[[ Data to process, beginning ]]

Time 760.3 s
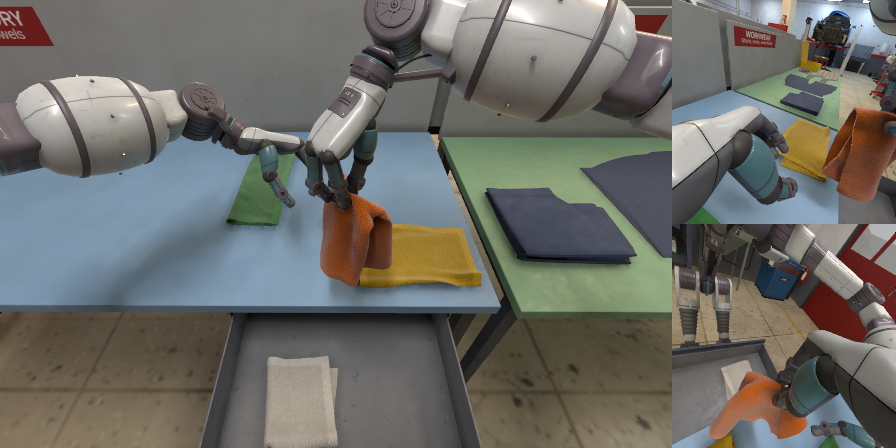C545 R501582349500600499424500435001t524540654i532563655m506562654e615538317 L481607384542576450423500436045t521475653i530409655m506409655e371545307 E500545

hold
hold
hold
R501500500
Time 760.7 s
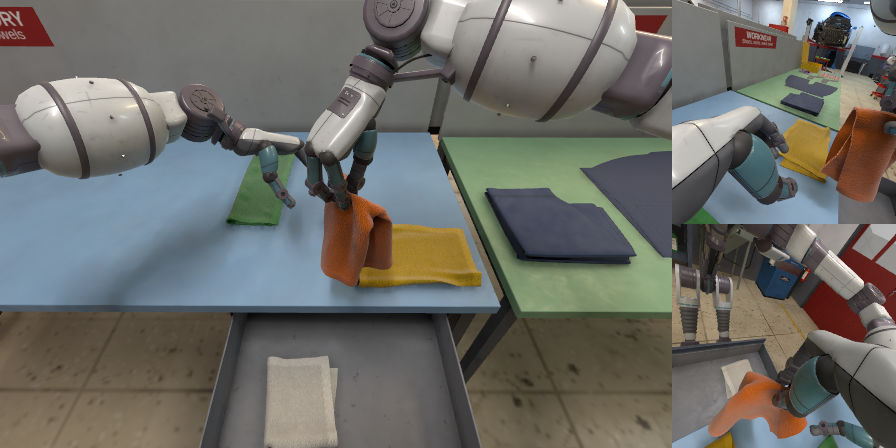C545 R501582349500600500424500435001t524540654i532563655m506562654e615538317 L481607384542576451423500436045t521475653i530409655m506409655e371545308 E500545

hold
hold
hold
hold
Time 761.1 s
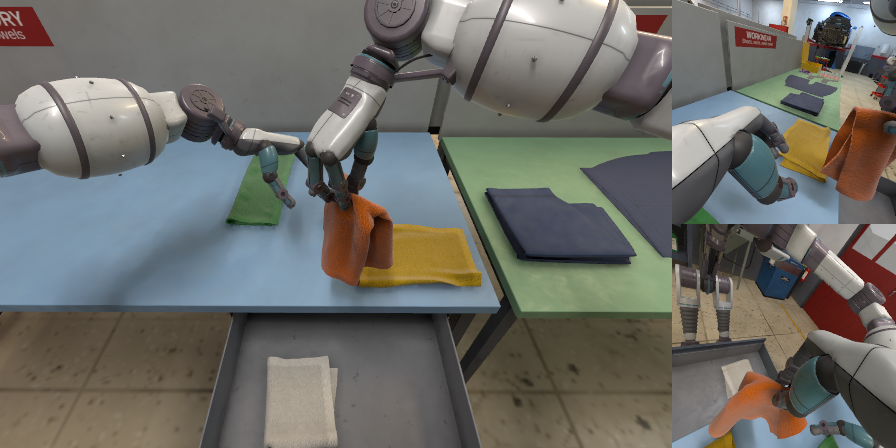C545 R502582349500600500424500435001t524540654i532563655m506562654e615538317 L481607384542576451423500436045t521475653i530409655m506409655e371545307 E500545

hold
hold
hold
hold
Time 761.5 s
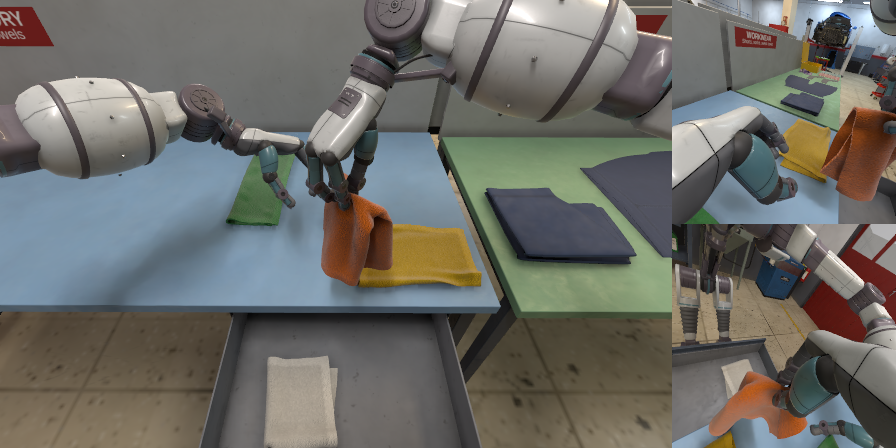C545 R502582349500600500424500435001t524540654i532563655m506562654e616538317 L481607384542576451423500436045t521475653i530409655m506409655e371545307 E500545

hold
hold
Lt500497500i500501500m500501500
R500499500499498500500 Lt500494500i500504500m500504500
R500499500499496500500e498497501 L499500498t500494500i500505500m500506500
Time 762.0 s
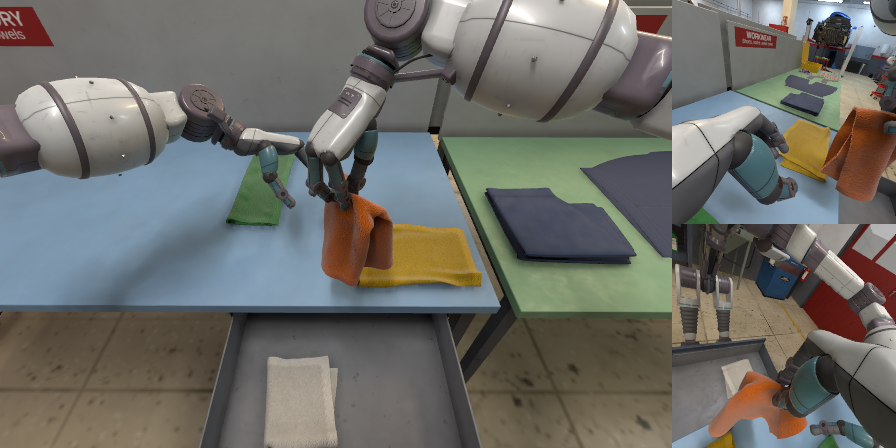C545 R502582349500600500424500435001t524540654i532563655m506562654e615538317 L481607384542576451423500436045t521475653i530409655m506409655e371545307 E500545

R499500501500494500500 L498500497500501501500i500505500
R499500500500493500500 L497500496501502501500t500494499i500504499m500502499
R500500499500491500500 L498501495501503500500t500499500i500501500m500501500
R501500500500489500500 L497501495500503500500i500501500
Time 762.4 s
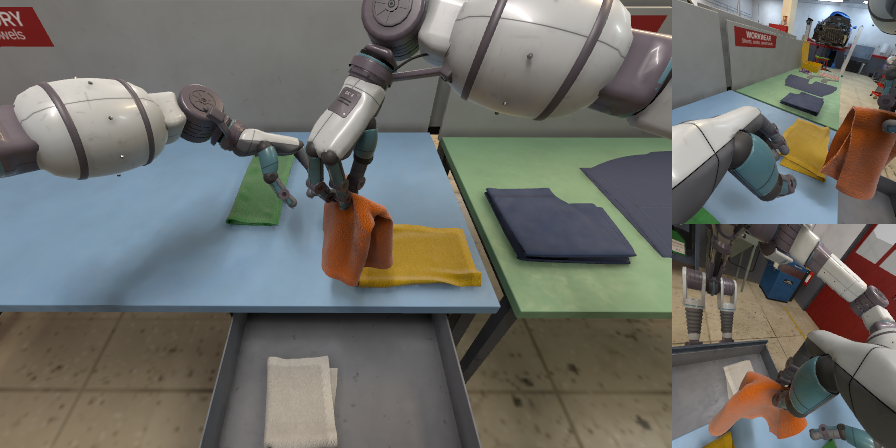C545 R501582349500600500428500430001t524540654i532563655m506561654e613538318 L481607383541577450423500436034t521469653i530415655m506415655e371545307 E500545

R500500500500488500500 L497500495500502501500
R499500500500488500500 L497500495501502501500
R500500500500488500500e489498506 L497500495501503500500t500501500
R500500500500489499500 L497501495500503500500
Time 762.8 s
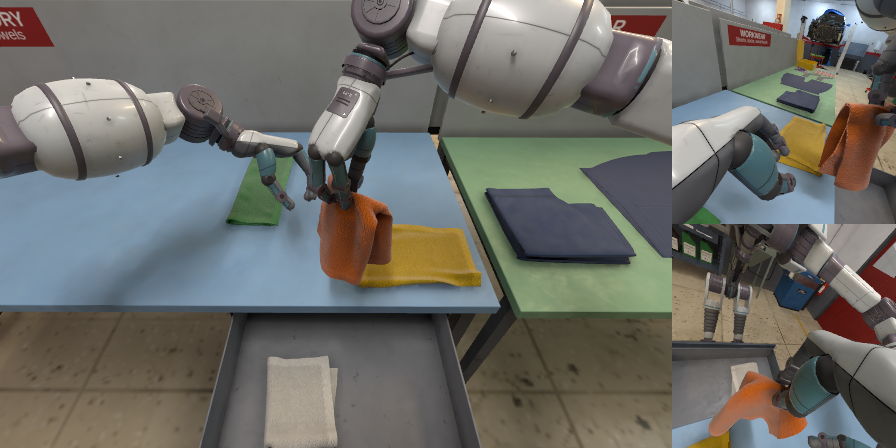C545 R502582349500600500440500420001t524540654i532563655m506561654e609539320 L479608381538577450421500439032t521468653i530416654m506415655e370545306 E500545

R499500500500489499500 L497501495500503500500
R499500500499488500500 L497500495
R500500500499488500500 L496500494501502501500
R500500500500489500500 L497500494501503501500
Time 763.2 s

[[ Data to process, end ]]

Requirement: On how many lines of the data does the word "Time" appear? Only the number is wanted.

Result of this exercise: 8